By the Numbers: Ordered up wrong - the importance of using the correct statistical test | Articles

Editor’s note: Stephen J. Hellebusch is president of Hellebusch Research and Consulting, Inc., Cincinnati .

One phenomenon that has always baffled is why anyone would hire an expert to work on a project and then order the expert to ignore his/her knowledge and do it wrong. A recent experience drove home the confusion in a pointed way.

As many marketing researchers familiar with statistics are aware, you use a different statistical test when you have three or more groups than you do when you have only two. The automatic statistical testing that is very helpful in survey data tables does NOT “know” this, and cheerfully uses the two-group test in every situation, regardless. Each statistical test addresses a slightly different question, and the question is very important in the selection of the correct test to use.

In a recent “pick-a-winner” study, we had three independent groups, each one based on a different version of a concept - Concepts A, B and C. We used a standard purchase intent scale (definitely will buy, probably will buy, might or might not buy, probably will not buy, definitely will not buy), and the question was: How do we test to see if there is any difference in consumer reaction to the three?

The first test was analysis of variance (ANOVA), which addresses the question: Do the mean values of these three groups differ? We used weights of 5 (for “definitely will buy”), 4, 3, 2 and 1 (for “definitely will not buy”) and generated mean values for each of the three concepts. The ANOVA showed that the means did not differ significantly at the 90 percent confidence level, which leads to the conclusion that consumer reaction to these three concepts on purchase intent does not differ, on average.

At this point in the project, the client was displeased, and told us to test using the “definitely/probably will buy” percentages (the top two box). This is another testing option that makes sense. The chi-square test addresses the question: Do these three percentages differ? It is the proper test to use when there are three or more percentages to test across three different groups of people. We conducted it, and learned that the percentages did not differ significantly at the 90 percent confidence level.

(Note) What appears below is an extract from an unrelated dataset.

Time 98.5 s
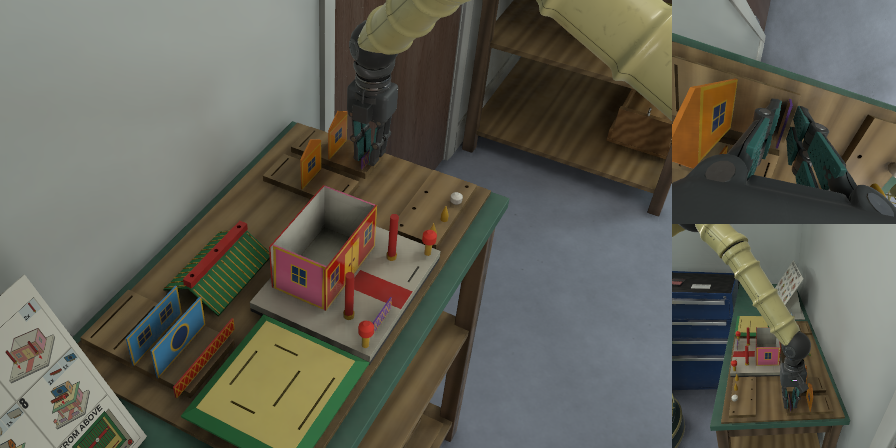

It told us that, with respect to positive purchase interest, across all three products, the consumer reaction in terms of the top two box was the same.

The wrong test

The client was displeased. Having conducted the testing himself, he learned that Concept B was significantly lower than Concept A, both in the top two box and in the top box, at the 90 percent confidence level. He told us not to use the chi-square, but to use the test the data tables use. The Z test addressed the question: Do these two percentages differ? When it is misused in a situation where there are three or more groups, this testing method disregards key information, and makes the determination after having thrown out data. To please the client, we conducted multiple Z tests and determined that there were no statistically significant differences between any of the three pairs (A vs. B; A vs. C; B vs. C) at the 90 percent confidence level. The client had another person in his department conduct the test, and that testing showed, as the client’s had, that the top two box for A was significantly higher than B’s at the 90 percent confidence level.

Fairly confused at this point, we ran the data tables, which showed, exactly as the client said, that A was significantly higher than B at the 90 percent confidence level, both on the top two box and on top box percentages.

The less-preferred formula

We then conducted the three tests by hand, and compared our Z values with the client’s. We learned that the client, his department mate, and the statistical testing in the survey table program all used the less-preferred Z test formula. There are two versions of this test. One of them does not use the recommended correction for continuity. This, essentially, is a very small adjustment that should be made because the basic formula assumes a continuous variable (peanut butter) and we are actually working with a discrete variable - people (peanuts; the count of respondents making up the top two box). Normally, it makes no difference in the results, because it is so small. In this case, however, it made the difference between crossing the line into significance and not crossing it.

With that resolved, we discussed the client’s desire to test every row of the scale, with the wrong statistical test, using the less-preferred formula. We were told that the client always does this, and that we should do so. So, we did.

The wrong way

This procedure violates the fundamental logic behind testing. By testing the top two box, we have tested the difference between these three concepts on this scale. When we test the five rows of the scale (and various other combinations of rows), using multiple Z tests, the probabilities are so distorted that it is doubtful anyone knows the confidence level at which we are really operating.

So, we successfully used the less appropriate formula with the wrong test and followed the wrong procedure for testing. We remain baffled.